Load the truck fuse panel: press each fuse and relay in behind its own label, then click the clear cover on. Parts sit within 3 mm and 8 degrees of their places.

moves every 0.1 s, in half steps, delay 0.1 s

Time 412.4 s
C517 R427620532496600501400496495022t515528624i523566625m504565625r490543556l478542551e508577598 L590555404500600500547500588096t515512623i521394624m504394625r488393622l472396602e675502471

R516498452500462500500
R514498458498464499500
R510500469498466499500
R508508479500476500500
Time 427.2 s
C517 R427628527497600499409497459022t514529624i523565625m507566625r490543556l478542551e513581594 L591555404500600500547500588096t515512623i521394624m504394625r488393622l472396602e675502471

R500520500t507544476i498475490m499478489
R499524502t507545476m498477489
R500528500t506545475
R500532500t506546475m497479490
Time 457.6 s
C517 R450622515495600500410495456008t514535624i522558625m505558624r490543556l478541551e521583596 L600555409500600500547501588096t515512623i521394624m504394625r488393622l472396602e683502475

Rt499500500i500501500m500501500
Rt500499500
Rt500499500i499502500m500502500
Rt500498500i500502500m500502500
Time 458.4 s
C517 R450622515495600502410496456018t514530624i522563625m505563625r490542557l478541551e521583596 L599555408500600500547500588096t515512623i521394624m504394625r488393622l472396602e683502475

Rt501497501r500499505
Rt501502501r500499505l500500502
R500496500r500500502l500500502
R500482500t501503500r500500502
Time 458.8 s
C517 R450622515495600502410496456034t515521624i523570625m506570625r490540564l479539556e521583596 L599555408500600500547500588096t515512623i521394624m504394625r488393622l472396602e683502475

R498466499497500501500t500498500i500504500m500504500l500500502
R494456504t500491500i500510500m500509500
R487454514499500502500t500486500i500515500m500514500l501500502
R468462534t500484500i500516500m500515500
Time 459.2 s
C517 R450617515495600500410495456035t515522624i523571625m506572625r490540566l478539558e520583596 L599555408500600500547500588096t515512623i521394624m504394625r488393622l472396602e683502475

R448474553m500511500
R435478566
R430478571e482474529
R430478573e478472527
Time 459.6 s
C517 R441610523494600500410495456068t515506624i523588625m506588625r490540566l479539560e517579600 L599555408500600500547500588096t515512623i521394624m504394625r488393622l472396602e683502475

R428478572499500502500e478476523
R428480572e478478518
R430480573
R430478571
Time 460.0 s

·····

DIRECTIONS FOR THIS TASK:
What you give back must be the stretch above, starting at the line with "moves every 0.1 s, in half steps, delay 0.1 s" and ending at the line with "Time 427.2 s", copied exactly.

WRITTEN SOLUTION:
moves every 0.1 s, in half steps, delay 0.1 s

Time 412.4 s
C517 R427620532496600501400496495022t515528624i523566625m504565625r490543556l478542551e508577598 L590555404500600500547500588096t515512623i521394624m504394625r488393622l472396602e675502471

R516498452500462500500
R514498458498464499500
R510500469498466499500
R508508479500476500500
Time 427.2 s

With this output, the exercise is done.